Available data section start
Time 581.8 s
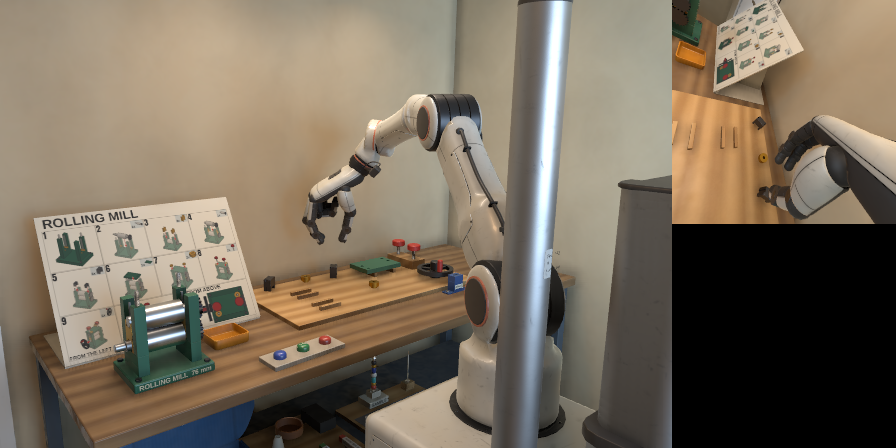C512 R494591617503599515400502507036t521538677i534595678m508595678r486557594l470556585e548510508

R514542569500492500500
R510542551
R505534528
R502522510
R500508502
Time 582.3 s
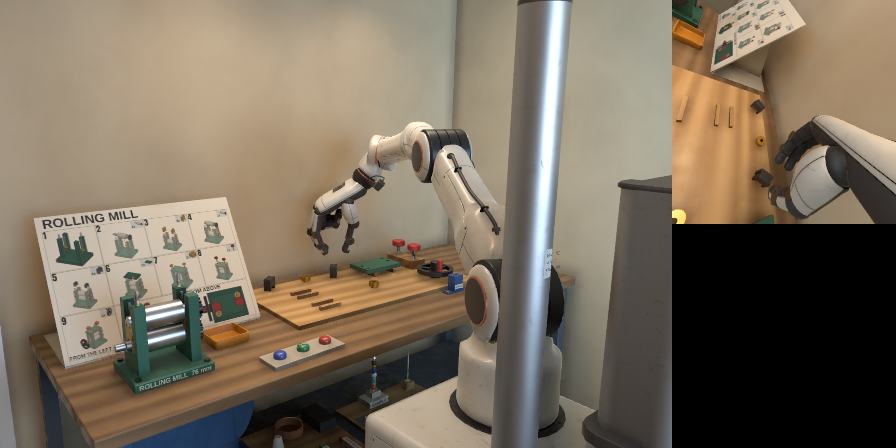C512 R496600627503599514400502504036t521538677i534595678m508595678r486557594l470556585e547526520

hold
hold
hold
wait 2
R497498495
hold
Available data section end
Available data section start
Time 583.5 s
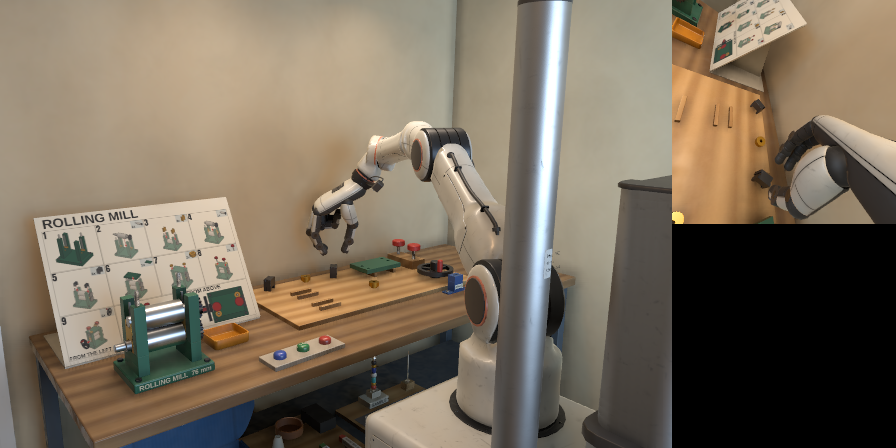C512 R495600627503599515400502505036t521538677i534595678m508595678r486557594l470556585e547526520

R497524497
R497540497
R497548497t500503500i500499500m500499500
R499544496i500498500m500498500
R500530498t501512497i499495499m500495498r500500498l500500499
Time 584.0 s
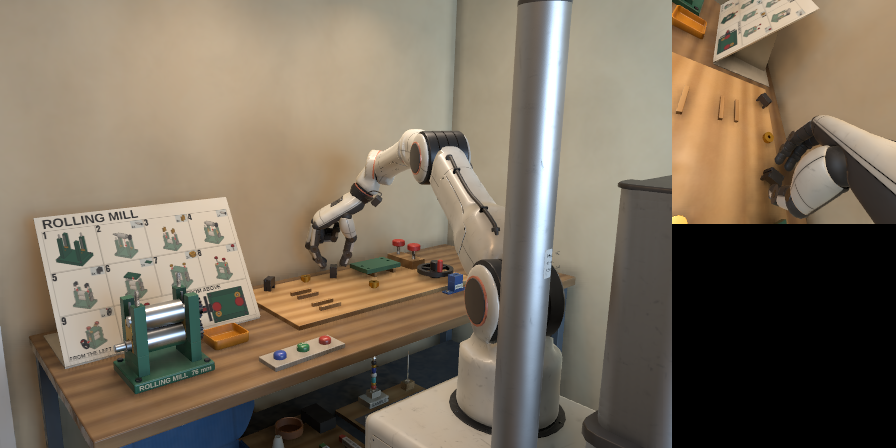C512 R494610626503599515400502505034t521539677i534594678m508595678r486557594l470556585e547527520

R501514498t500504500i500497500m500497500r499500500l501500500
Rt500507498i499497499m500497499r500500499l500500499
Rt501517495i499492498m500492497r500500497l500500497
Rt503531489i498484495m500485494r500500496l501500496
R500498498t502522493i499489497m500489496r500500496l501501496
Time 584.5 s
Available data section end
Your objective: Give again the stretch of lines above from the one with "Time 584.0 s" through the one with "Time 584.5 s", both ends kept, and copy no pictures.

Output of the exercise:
Time 584.0 s
C512 R494610626503599515400502505034t521539677i534594678m508595678r486557594l470556585e547527520

R501514498t500504500i500497500m500497500r499500500l501500500
Rt500507498i499497499m500497499r500500499l500500499
Rt501517495i499492498m500492497r500500497l500500497
Rt503531489i498484495m500485494r500500496l501500496
R500498498t502522493i499489497m500489496r500500496l501501496
Time 584.5 s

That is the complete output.